High Computational Costs: Training large models consumes vast compute resources, driving up costs and leaving a hefty environmental footprint.
Stale Knowledge: LLMs only know the data they were trained on. Without Retrieval Augmented Generation (RAG) or frequent updates, they won’t keep pace with breaking news or new data.
Security & Privacy Risks: Fine-tuning with proprietary data poses risks if the model inadvertently “leaks” sensitive details in responses.
Over-Dependence: Organisations might rely too heavily on LLMs for critical tasks, neglecting vital human oversight and expertise.
Build Your Own vs. Rent an LLM
DIY LLM or go with something like OpenAI? What's the plan? Every option has advantages and disadvantages.
Building Your Own
Pros:
Full Control: You can tune parameters, architecture, and training data for specific business needs.
Data Ownership: Proprietary data remains on your own servers, reducing risks of external data exposure.
Customisation: You can fine-tune the model in ways hosted services may not allow, tailoring it to niche use cases.
Cons:
High Cost & Complexity: Training large models requires significant computational resources, specialised expertise, and ongoing maintenance.

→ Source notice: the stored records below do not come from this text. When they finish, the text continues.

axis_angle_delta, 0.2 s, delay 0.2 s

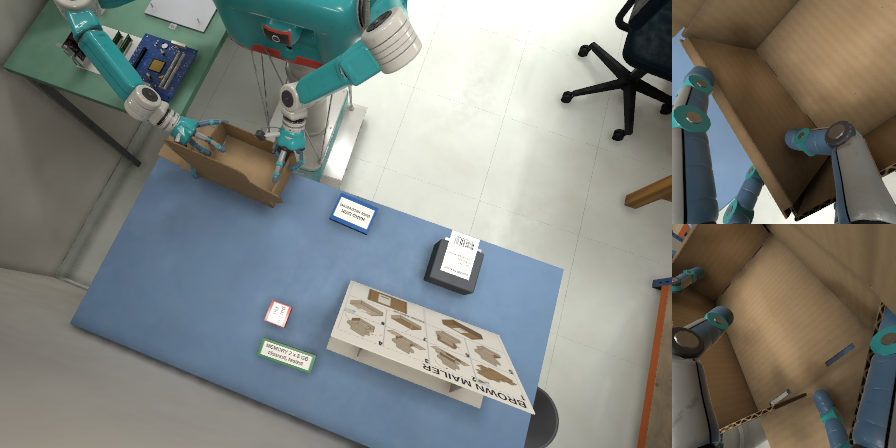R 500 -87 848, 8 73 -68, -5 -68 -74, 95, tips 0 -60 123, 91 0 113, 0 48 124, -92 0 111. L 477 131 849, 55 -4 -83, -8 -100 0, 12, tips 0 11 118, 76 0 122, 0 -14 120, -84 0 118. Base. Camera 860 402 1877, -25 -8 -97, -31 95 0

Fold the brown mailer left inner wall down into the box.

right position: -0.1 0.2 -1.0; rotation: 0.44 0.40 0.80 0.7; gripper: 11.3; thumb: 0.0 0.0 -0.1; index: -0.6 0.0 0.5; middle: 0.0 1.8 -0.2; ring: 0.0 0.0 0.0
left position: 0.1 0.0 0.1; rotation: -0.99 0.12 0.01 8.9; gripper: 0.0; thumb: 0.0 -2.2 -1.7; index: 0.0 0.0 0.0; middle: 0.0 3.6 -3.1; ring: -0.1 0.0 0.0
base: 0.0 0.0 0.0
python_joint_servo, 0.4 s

Longer Development Cycles: You’ll need dedicated data science and engineering teams to build and iterate on the model.
Limited Support & Updates: You’re on the hook for troubleshooting, bug fixes, and performance tuning.
Renting an LLM (Hosted Services)
Pros:
Fast Deployment: Spin up a solution quickly via an API, no need to train a giant model from scratch.

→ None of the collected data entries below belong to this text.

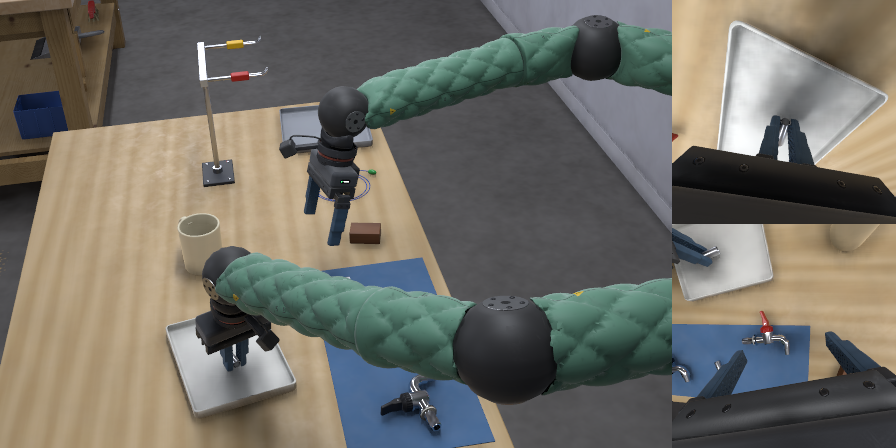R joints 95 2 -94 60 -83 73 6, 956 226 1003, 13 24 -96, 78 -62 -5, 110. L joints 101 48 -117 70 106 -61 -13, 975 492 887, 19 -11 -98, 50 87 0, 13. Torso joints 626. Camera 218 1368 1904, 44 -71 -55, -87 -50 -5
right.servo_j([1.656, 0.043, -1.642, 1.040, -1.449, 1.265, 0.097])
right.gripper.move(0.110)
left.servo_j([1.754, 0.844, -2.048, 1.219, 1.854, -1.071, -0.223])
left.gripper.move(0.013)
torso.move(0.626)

Lower Upfront Costs: Pay per request or monthly fees instead of massive hardware and electricity bills.
Ongoing Improvements: Providers like OpenAI continually update and improve their models, benefiting your application automatically.
Cons:
Less Customisation: You’re limited to parameters and capabilities the provider offers, which may not align perfectly with your needs.
Potential Data Exposure: Sensitive data may pass through third-party servers, raising privacy or compliance concerns.
Vendor Lock-in: Switching providers can be difficult if your workflow relies heavily on proprietary APIs.
Wrapping It Up
Large language models are not merely a passing trend. Across industries, LLMs are supercharging creativity and productivity. However, challenges remain; cost, bias, and inaccuracies require careful consideration and responsible implementation.
Building your own LLM offers unmatched control and customisation but comes with steep technical and financial overhead. Renting a hosted LLM is often faster and cheaper to get started, yet you sacrifice control and face potential data security concerns.
Get ready for LLMs to change how we research, make discoveries, and get things done. Helping change our workflows and help us and organisations find better ways to work.